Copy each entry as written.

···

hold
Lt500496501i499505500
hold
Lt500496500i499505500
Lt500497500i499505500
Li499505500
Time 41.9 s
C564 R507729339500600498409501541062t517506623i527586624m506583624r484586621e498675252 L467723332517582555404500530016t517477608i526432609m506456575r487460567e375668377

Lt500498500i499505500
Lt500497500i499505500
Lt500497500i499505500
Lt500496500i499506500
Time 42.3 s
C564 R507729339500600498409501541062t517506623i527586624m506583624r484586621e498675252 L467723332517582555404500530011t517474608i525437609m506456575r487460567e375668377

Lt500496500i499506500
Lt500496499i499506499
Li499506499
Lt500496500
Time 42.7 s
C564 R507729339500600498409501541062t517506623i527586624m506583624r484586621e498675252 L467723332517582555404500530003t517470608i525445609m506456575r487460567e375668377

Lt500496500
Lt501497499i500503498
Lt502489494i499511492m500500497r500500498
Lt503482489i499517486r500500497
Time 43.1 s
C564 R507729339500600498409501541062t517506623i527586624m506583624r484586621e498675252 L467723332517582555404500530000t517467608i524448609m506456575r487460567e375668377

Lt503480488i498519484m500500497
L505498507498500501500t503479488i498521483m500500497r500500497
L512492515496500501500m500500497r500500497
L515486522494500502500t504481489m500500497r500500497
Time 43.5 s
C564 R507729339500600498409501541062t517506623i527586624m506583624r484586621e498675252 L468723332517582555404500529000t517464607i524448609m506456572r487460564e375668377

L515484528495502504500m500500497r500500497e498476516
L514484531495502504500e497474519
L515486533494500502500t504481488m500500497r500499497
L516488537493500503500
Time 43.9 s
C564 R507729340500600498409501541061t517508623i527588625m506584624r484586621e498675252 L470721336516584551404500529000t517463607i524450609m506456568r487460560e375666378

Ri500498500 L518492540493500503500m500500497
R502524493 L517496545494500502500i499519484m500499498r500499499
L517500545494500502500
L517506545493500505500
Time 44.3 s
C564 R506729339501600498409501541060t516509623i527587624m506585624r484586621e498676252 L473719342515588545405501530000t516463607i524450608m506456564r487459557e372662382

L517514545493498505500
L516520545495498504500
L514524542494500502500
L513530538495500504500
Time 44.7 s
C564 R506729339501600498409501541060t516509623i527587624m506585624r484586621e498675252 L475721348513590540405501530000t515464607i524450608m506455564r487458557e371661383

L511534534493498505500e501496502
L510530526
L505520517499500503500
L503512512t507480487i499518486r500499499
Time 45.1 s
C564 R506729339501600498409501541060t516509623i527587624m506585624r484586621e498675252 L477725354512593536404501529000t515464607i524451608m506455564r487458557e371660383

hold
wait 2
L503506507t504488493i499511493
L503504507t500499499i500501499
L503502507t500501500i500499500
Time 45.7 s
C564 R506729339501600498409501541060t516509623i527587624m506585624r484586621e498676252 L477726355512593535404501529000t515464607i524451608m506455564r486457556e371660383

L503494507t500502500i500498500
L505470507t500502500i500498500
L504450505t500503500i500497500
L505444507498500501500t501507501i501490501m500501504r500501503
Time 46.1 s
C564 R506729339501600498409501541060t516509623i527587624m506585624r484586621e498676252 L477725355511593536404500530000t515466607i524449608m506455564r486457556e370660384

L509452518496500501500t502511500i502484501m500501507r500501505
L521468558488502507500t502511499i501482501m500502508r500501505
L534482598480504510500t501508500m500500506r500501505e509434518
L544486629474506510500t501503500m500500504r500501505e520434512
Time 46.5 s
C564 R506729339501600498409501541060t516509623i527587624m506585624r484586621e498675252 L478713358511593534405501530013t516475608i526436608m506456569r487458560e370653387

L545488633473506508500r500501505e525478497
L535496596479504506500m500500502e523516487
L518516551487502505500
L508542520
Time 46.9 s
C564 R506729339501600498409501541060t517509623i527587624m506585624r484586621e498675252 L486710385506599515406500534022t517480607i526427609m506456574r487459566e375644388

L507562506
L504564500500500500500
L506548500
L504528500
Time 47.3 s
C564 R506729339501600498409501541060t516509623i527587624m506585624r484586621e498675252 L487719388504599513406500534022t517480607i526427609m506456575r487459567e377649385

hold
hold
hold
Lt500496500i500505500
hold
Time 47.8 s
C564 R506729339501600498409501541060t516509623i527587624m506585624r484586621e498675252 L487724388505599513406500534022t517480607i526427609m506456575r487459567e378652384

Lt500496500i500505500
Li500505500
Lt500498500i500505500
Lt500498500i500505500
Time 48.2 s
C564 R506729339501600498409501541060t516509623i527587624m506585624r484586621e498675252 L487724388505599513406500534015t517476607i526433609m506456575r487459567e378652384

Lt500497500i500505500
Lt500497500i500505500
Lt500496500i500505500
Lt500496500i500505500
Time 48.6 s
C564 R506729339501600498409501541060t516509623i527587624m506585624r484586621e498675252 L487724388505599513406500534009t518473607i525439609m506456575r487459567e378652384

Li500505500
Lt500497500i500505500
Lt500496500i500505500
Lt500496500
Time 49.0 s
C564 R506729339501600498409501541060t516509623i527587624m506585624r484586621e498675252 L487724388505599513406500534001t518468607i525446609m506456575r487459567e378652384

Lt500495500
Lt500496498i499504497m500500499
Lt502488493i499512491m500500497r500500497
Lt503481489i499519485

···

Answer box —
hold
Lt500496501i499505500
hold
Lt500496500i499505500
Lt500497500i499505500
Li499505500
Time 41.9 s
C564 R507729339500600498409501541062t517506623i527586624m506583624r484586621e498675252 L467723332517582555404500530016t517477608i526432609m506456575r487460567e375668377

Lt500498500i499505500
Lt500497500i499505500
Lt500497500i499505500
Lt500496500i499506500
Time 42.3 s
C564 R507729339500600498409501541062t517506623i527586624m506583624r484586621e498675252 L467723332517582555404500530011t517474608i525437609m506456575r487460567e375668377

Lt500496500i499506500
Lt500496499i499506499
Li499506499
Lt500496500
Time 42.7 s
C564 R507729339500600498409501541062t517506623i527586624m506583624r484586621e498675252 L467723332517582555404500530003t517470608i525445609m506456575r487460567e375668377

Lt500496500
Lt501497499i500503498
Lt502489494i499511492m500500497r500500498
Lt503482489i499517486r500500497
Time 43.1 s
C564 R507729339500600498409501541062t517506623i527586624m506583624r484586621e498675252 L467723332517582555404500530000t517467608i524448609m506456575r487460567e375668377

Lt503480488i498519484m500500497
L505498507498500501500t503479488i498521483m500500497r500500497
L512492515496500501500m500500497r500500497
L515486522494500502500t504481489m500500497r500500497
Time 43.5 s
C564 R507729339500600498409501541062t517506623i527586624m506583624r484586621e498675252 L468723332517582555404500529000t517464607i524448609m506456572r487460564e375668377

L515484528495502504500m500500497r500500497e498476516
L514484531495502504500e497474519
L515486533494500502500t504481488m500500497r500499497
L516488537493500503500
Time 43.9 s
C564 R507729340500600498409501541061t517508623i527588625m506584624r484586621e498675252 L470721336516584551404500529000t517463607i524450609m506456568r487460560e375666378

Ri500498500 L518492540493500503500m500500497
R502524493 L517496545494500502500i499519484m500499498r500499499
L517500545494500502500
L517506545493500505500
Time 44.3 s
C564 R506729339501600498409501541060t516509623i527587624m506585624r484586621e498676252 L473719342515588545405501530000t516463607i524450608m506456564r487459557e372662382

L517514545493498505500
L516520545495498504500
L514524542494500502500
L513530538495500504500
Time 44.7 s
C564 R506729339501600498409501541060t516509623i527587624m506585624r484586621e498675252 L475721348513590540405501530000t515464607i524450608m506455564r487458557e371661383

L511534534493498505500e501496502
L510530526
L505520517499500503500
L503512512t507480487i499518486r500499499
Time 45.1 s
C564 R506729339501600498409501541060t516509623i527587624m506585624r484586621e498675252 L477725354512593536404501529000t515464607i524451608m506455564r487458557e371660383

hold
wait 2
L503506507t504488493i499511493
L503504507t500499499i500501499
L503502507t500501500i500499500
Time 45.7 s
C564 R506729339501600498409501541060t516509623i527587624m506585624r484586621e498676252 L477726355512593535404501529000t515464607i524451608m506455564r486457556e371660383

L503494507t500502500i500498500
L505470507t500502500i500498500
L504450505t500503500i500497500
L505444507498500501500t501507501i501490501m500501504r500501503
Time 46.1 s
C564 R506729339501600498409501541060t516509623i527587624m506585624r484586621e498676252 L477725355511593536404500530000t515466607i524449608m506455564r486457556e370660384

L509452518496500501500t502511500i502484501m500501507r500501505
L521468558488502507500t502511499i501482501m500502508r500501505
L534482598480504510500t501508500m500500506r500501505e509434518
L544486629474506510500t501503500m500500504r500501505e520434512
Time 46.5 s
C564 R506729339501600498409501541060t516509623i527587624m506585624r484586621e498675252 L478713358511593534405501530013t516475608i526436608m506456569r487458560e370653387

L545488633473506508500r500501505e525478497
L535496596479504506500m500500502e523516487
L518516551487502505500
L508542520
Time 46.9 s
C564 R506729339501600498409501541060t517509623i527587624m506585624r484586621e498675252 L486710385506599515406500534022t517480607i526427609m506456574r487459566e375644388

L507562506
L504564500500500500500
L506548500
L504528500
Time 47.3 s
C564 R506729339501600498409501541060t516509623i527587624m506585624r484586621e498675252 L487719388504599513406500534022t517480607i526427609m506456575r487459567e377649385

hold
hold
hold
Lt500496500i500505500
hold
Time 47.8 s
C564 R506729339501600498409501541060t516509623i527587624m506585624r484586621e498675252 L487724388505599513406500534022t517480607i526427609m506456575r487459567e378652384

Lt500496500i500505500
Li500505500
Lt500498500i500505500
Lt500498500i500505500
Time 48.2 s
C564 R506729339501600498409501541060t516509623i527587624m506585624r484586621e498675252 L487724388505599513406500534015t517476607i526433609m506456575r487459567e378652384

Lt500497500i500505500
Lt500497500i500505500
Lt500496500i500505500
Lt500496500i500505500
Time 48.6 s
C564 R506729339501600498409501541060t516509623i527587624m506585624r484586621e498675252 L487724388505599513406500534009t518473607i525439609m506456575r487459567e378652384

Li500505500
Lt500497500i500505500
Lt500496500i500505500
Lt500496500
Time 49.0 s
C564 R506729339501600498409501541060t516509623i527587624m506585624r484586621e498675252 L487724388505599513406500534001t518468607i525446609m506456575r487459567e378652384

Lt500495500
Lt500496498i499504497m500500499
Lt502488493i499512491m500500497r500500497
Lt503481489i499519485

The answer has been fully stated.